Thursday, December 20, 2012

Many of Coleridge’s poems feature narrators who are part of the dramatic description of the scene. How does Coleridge influence our reading of his work by tracing his speaker's thoughts? In what ways does his style create a tone of immediacy?

Two Coleridge poems immediately jump to mind that illustrate the idea that narrators are part of the dramatic description of the scene—and in both cases, the narrator's voice seems to reach out of the poem toward the reader. This does increase our sense of immediacy by encouraging us to share the narrator's emotions. We are encouraged to put ourselves directly in his place.
In "Frost at Midnight," the narrator speaks to us from within the poem, metaphorically inviting us into his cottage, where the frost (cold weather) has kept others away. He is alone with his baby. He addresses us, the readers, in the first person:

My cradled infant slumbers peacefully. (emphasis added)
The first person voice makes the poem quite intimate. The narrator then moves from showing us his cottage home to sharing with us details of his childhood.
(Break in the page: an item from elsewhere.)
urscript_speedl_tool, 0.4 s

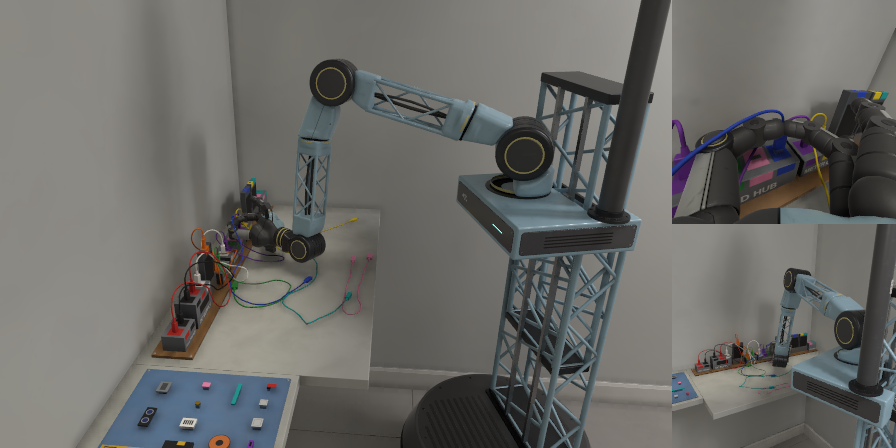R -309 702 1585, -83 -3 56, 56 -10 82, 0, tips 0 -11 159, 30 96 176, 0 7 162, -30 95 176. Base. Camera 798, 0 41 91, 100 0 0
He expresses his love for his infant son:

My babe so beautiful! it thrills my heart
With tender gladness, thus to look at thee

These simple words draw us into his emotional circle and help us share with him his hopes for his infant son's future.


Rime of the Ancient Mariner, a much longer poem, works within a frame narrative. A wedding guest recalls being stopped by the Ancient Mariner on his way into a wedding. He says to the Mariner:

Now wherefore [why] stopp'st thou me?

He goes on to say that "I am next of kin."
This first person narration also pulls us directly into the scene, as if we are part of it. When the imagery of the poem pulls away to speak of the wedding guest in the third person as "he," the guest is sitting as spellbound as a three year old, fixated on the Mariner's story.
This models the readers themselves—interrupted by the Mariner as much as the wedding guest and needing to drop everything and pay attention to the story the Mariner has to tell. At this point, when the Mariner takes over the narrative, we are already in our proper place as listeners and emotionally primed for his story.